Add another debug log code to grab the curl options crawler used, add following code into litespeed-cache/lib/litespeed/litespeed-crawler.class.php
, in line 627 , before return $options ;
$options[ CURLOPT_COOKIE ] = implode( '; ', $cookies ) ; LiteSpeed_Cache_Log::debug( 'crawler logs headers2', json_encode( $options ) ) ; return $options ;
Now let's manually crawl it again to get the all the options.

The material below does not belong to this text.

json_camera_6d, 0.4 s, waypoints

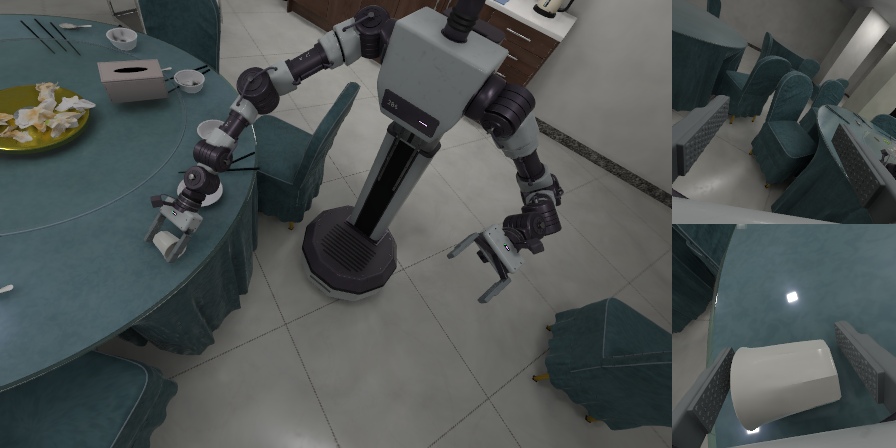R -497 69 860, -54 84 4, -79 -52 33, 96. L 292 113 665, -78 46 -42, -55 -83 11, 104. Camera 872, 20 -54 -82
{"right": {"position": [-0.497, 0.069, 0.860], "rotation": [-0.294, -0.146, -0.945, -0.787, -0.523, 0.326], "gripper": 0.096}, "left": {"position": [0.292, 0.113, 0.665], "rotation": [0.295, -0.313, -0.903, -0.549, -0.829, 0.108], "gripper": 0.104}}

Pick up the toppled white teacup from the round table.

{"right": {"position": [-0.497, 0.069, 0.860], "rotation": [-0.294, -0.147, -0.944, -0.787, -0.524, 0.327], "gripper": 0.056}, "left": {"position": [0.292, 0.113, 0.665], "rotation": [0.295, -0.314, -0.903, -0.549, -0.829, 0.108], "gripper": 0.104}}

07/11/19 14:20:15.374 [123.123.123.123:37386 1 ZWh] crawler logs headers2 --- '{ "19913":true, "42":true, "10036":"GET", "52":false, "10102":"gzip", "78":10, "13":10, "81":0, "64":false, "44":false, "10023":["Cache-Control: max-age=0","Host: example.com"], "84":2, "10018":"lscache_runner ", "10016":"http:\/\/example.com\/wp-cron.php?doing_wp_cron=1234567890.12345678910111213141516","10022":"litespeed_hash=qwert" }'
These numbers are PHP curlset reference code , after some googling , the 78
and 13
are particularly interesting , they represent curl connection timeout
and curl timeout
Let's apply these otpions into our curl command.

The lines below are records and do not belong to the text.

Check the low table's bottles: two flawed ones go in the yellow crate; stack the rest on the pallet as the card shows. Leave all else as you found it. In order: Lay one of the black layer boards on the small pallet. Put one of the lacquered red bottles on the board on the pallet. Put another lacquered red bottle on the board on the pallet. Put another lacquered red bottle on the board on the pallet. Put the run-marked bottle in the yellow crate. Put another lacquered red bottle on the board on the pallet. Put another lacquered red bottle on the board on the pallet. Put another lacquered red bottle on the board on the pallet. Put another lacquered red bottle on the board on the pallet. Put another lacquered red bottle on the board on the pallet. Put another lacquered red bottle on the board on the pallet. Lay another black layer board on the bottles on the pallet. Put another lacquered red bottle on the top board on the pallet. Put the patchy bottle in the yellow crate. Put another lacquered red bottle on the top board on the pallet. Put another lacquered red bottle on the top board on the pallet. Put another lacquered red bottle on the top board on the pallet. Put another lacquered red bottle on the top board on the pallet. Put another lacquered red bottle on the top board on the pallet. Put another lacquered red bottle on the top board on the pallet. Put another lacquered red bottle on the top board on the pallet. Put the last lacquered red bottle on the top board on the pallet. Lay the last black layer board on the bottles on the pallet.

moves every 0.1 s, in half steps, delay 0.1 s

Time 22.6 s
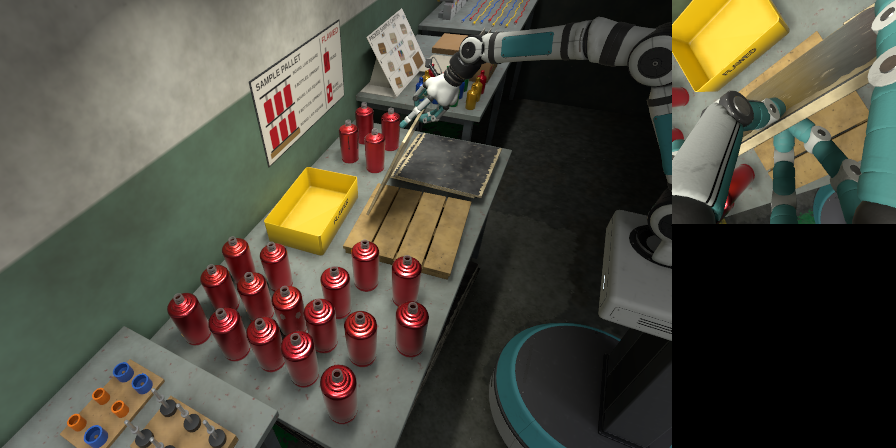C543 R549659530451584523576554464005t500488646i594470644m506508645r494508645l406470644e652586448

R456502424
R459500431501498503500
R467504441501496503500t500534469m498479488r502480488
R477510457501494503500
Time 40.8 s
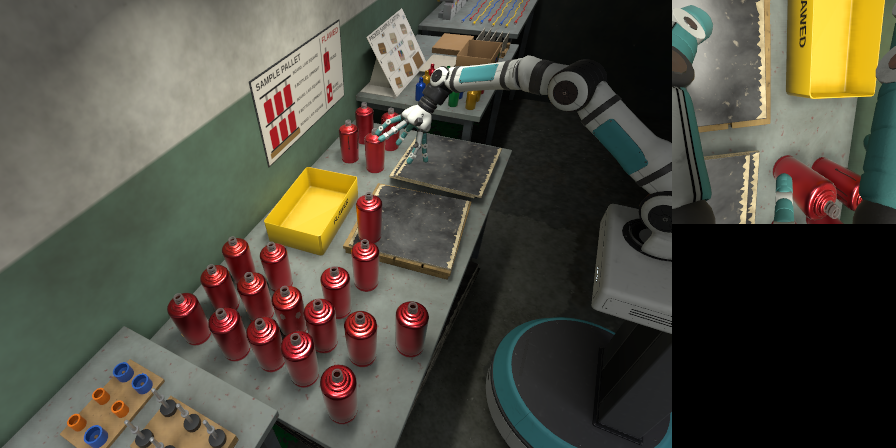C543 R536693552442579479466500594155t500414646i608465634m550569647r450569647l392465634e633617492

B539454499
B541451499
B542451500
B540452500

[root@test ~]# curl -I -XGET --max-time 10 https://example.com/product-name-1 curl: (28) Operation timed out after 10001 milliseconds with 0 out of -1 bytes received
So this is the root cause , the page without cache takes more than 10 seconds to load.

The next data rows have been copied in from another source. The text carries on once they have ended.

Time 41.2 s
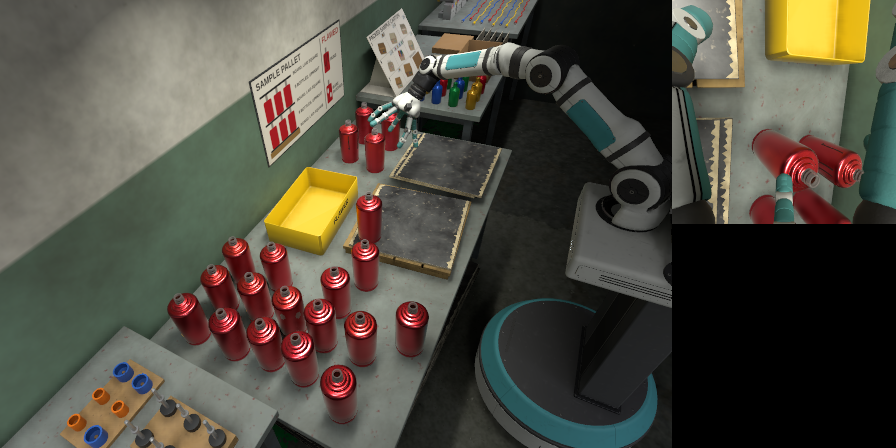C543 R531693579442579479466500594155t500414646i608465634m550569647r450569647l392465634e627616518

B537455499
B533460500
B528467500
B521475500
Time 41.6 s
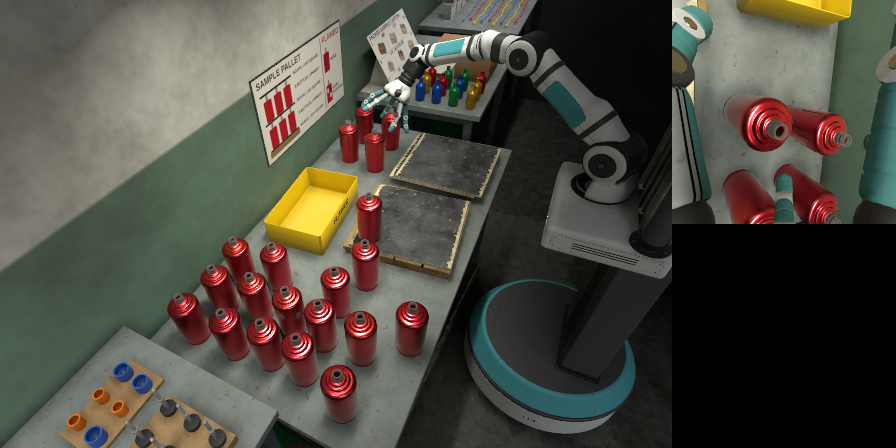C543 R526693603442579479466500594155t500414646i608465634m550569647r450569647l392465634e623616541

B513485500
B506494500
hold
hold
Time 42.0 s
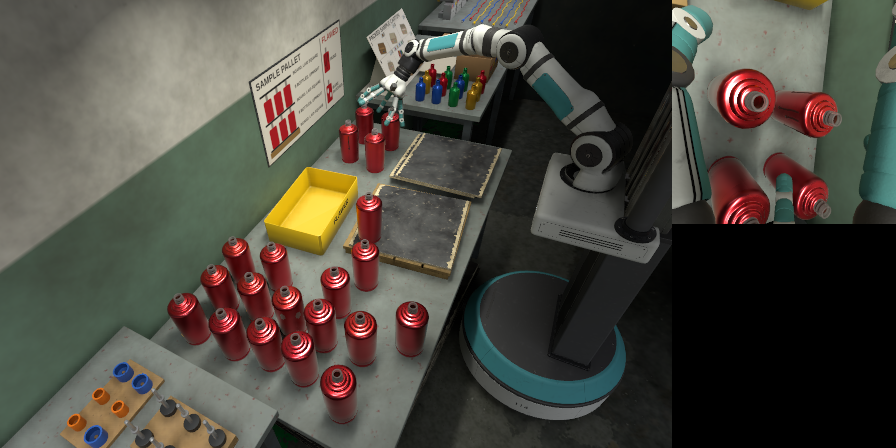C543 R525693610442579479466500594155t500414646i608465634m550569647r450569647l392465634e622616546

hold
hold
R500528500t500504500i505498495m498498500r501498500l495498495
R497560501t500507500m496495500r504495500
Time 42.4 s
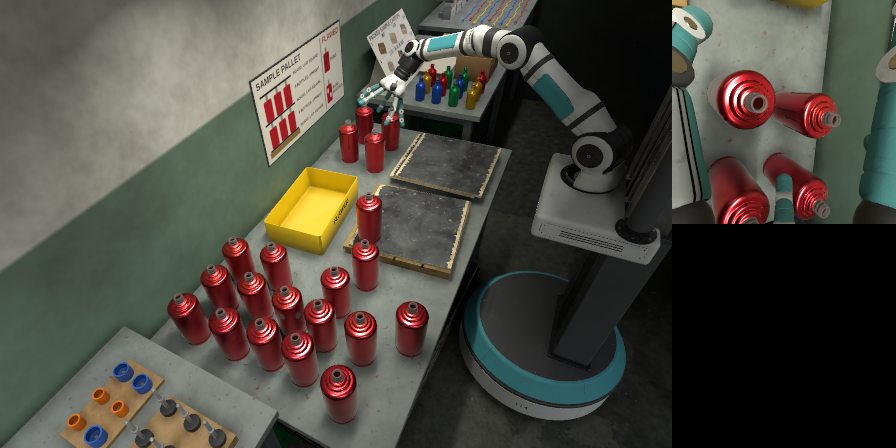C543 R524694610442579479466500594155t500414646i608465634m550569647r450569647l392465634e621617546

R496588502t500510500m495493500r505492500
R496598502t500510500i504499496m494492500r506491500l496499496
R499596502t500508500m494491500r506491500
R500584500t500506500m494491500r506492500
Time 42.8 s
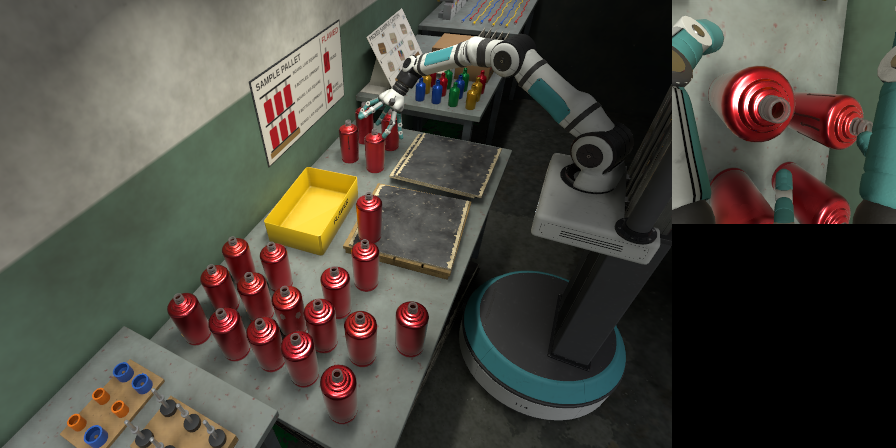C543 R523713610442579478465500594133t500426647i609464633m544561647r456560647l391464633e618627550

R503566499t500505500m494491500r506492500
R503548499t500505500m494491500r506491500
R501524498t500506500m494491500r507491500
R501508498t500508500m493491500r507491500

Let's do more test to confirm it
[root@test ~]# curl -w 'Establish Connection: %{time_connect}s\nTTFB: %{time_starttransfer}s\nTotal: %{time_total}s\n' -XGET -A "lscache_runner https://example.com/product-name-1/ Establish Connection: 0.006s TTFB: 16.455s Total: 16.462s
So yes , the page without cache takes more than 16 seconds to load which hit curl timeout, that is the reason why debug log shows empty header.
Solution:
We now need to figure out where the timeout is set by grep
[root@test litespeed-cache]# grep -riF "timeout" --include="*crawler*.php" includes/litespeed-cache-crawler.class.php: $response = wp_remote_get( $sitemap, array( 'timeout' => 15 ) ) ; inc/crawler.class.php: $response = wp_remote_get( $sitemap, array( 'timeout' => 15 ) ) ; lib/litespeed/litespeed-crawler.class.php: CURLOPT_CONNECTTIMEOUT => 10, lib/litespeed/litespeed-crawler.class.php: CURLOPT_TIMEOUT => 10,
So the last result , shows curl timeout
is defined there, open file `litespeed-cache/lib/litespeed/litespeed-crawler.class.php` , around line 561-572
CURLOPT_RETURNTRANSFER => true, CURLOPT_HEADER => true, CURLOPT_CUSTOMREQUEST => 'GET', CURLOPT_FOLLOWLOCATION => false, CURLOPT_ENCODING => 'gzip', CURLOPT_CONNECTTIMEOUT => 10, CURLOPT_TIMEOUT => 10, CURLOPT_SSL_VERIFYHOST => 0, CURLOPT_SSL_VERIFYPEER => false, CURLOPT_NOBODY => false, CURLOPT_HTTPHEADER => $this->_curl_headers,
Raise timeout from 10 to higher number , like 30 seconds.
Manual crawling again , all these previous blacklisted URIs are not longer being added into blacklist.
This is a temporarily solution by manually edit the code to raise timeout , default timeout will be changed to 30 seconds in LSCWP 2.9.8.4 , and will be made configurable in LSCWP 3.0 in case user may need a longer time.